The key distinction between the two mechanisms: bind mounts express “share this specific host path with the container,” while volumes express “give this container persistent storage that Docker manages.” For production databases, volumes are preferred because they are not tied to a specific host path, integrate cleanly with Docker tooling, and are generally easier to back up or migrate than bind mounts. The backup and migration still require explicit tooling or operational process; Docker does not do them automatically for you.

The most common surprise with persistent storage is permissions. Many production images run as a non-root user for security, but a mounted path keeps the ownership and mode bits of the host directory or Docker-managed volume that is attached at runtime. If that mounted path is owned by root or by some other UID/GID, the application can fail with Permission denied even though the image itself was built correctly. A chown done during docker build changes the image layer, not the runtime mount that later covers that path.

Docker Compose: Multi-Container Applications

Section titled “Docker Compose: Multi-Container Applications”

Real applications rarely consist of a single container. A web application typically needs a web server, a database, and perhaps a cache or message queue. Docker Compose lets you define and manage multi-container applications using a single YAML file.

Consider a web application that needs a database. The compose.yml file describes both services and their relationship:

services:
web:
build: .
ports:
- "8080:80"
environment:
- DATABASE_URL=${DATABASE_URL}
depends_on:
database:
condition: service_healthy
restart: unless-stopped
database:
image: postgres:16-alpine
environment:
- POSTGRES_DB=${POSTGRES_DB}
- POSTGRES_USER=${POSTGRES_USER}
- POSTGRES_PASSWORD=${POSTGRES_PASSWORD}
healthcheck:
test: ["CMD-SHELL", "pg_isready -U $$POSTGRES_USER -d $$POSTGRES_DB"]
interval: 10s
timeout: 5s
retries: 5
volumes:
- db-data:/var/lib/postgresql/data
volumes:
db-data:

With this pattern, Compose reads values from shell environment variables or from a local .env file in the same directory as compose.yml. For example, .env can define DATABASE_URL, POSTGRES_DB, POSTGRES_USER, and POSTGRES_PASSWORD without hardcoding them in the Compose file.

Several things to notice:

Services are the containers you want to run. Each service can either build from a local Dockerfile (as web does here) or pull a pre-built image from a registry (as database does).

Networking is automatic. Compose creates a user-defined bridge network for the application and attaches all services to it. The web service can connect to the database at the hostname database on port 5432 without manual network configuration. A connection string such as postgres://${POSTGRES_USER}:${POSTGRES_PASSWORD}@database:5432/${POSTGRES_DB} works because database resolves to the database container’s IP address within the shared network.

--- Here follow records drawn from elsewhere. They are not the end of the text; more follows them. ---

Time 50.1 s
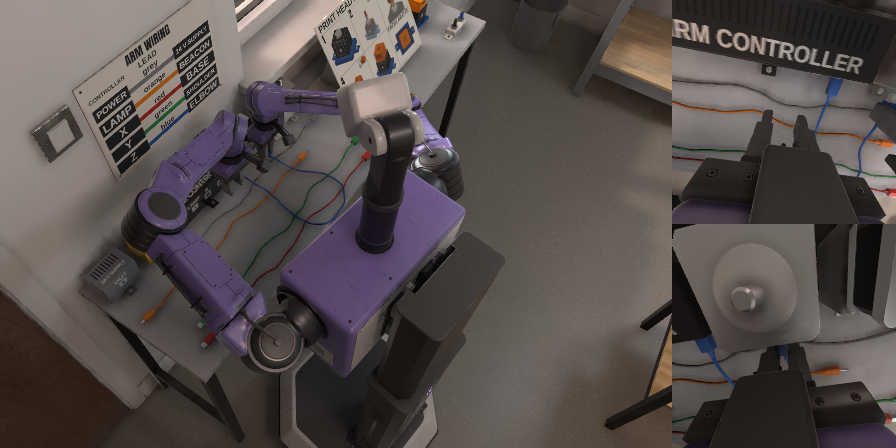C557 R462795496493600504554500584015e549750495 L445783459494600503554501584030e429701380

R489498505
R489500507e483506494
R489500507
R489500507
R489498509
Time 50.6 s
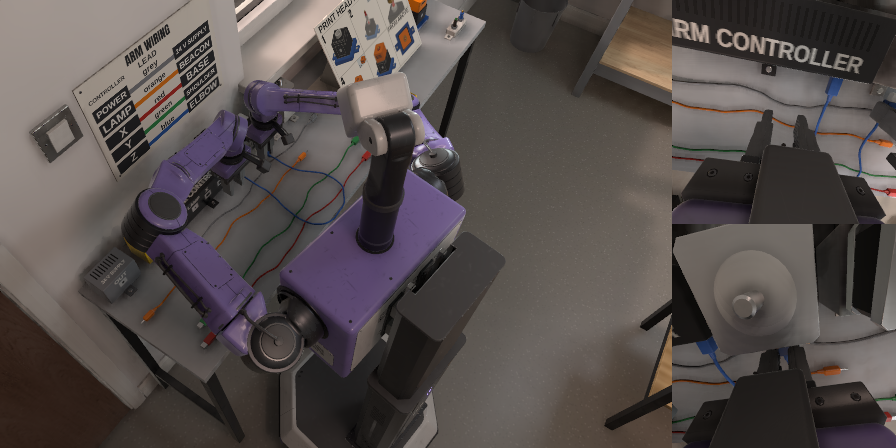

Environment variables are the standard mechanism for injecting configuration. Values that differ between environments (development, staging, production) such as database URLs, API keys, and feature flags are passed in at runtime, not baked into the image. Keep secrets out of version control by using .env files that are git-ignored, Docker secrets, or an external secrets manager.

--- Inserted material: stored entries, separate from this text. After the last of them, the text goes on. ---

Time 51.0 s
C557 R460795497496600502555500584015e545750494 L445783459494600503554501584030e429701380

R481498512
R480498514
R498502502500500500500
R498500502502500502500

Volumes declared at the top level (the volumes: key) are named volumes that Docker creates and manages. In the example, db-data: declares a named volume. When a service references it with - db-data:/var/lib/postgresql/data, that volume is mounted into the container at that path. Named volumes persist across docker compose down and docker compose up cycles unless you explicitly pass --volumes to the down command. If instead you wanted a bind mount (host directory), you would write - ./local-path:/var/lib/postgresql/data, using a relative or absolute path instead of a volume name.

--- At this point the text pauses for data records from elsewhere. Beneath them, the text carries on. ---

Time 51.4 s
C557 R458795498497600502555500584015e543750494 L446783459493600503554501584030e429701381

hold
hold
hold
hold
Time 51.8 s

depends_on controls startup order. In its simplest form, it only means the dependency container is started first, not that the service inside is actually ready to accept connections. In the example above, the long form with condition: service_healthy works together with the database healthcheck so the web service waits for PostgreSQL to report readiness. Even then, production applications should still include retry logic, because distributed systems can fail after startup too.

The workflow is:

Terminal window
# Build images and start all services in the background
docker compose up --build -d
# View running services
docker compose ps
# View logs from all services
docker compose logs
# Follow logs from a specific service
docker compose logs -f web
# Stop and remove containers (preserves volumes)
docker compose down
# Stop and remove containers AND volumes
docker compose down --volumes

An image built locally is only useful if it can be shared and deployed. Registries are servers that store and distribute images. The most common:

  • Docker Hub (hub.docker.com): the default public registry; hosts official images for nginx, postgres, redis, and thousands of community images.
  • GitHub Container Registry (GHCR) (ghcr.io): integrated with GitHub; images are published alongside source code in the same organization.
  • Amazon ECR, Google Artifact Registry, Azure Container Registry: cloud-provider registries for production deployments, typically used with CI/CD pipelines.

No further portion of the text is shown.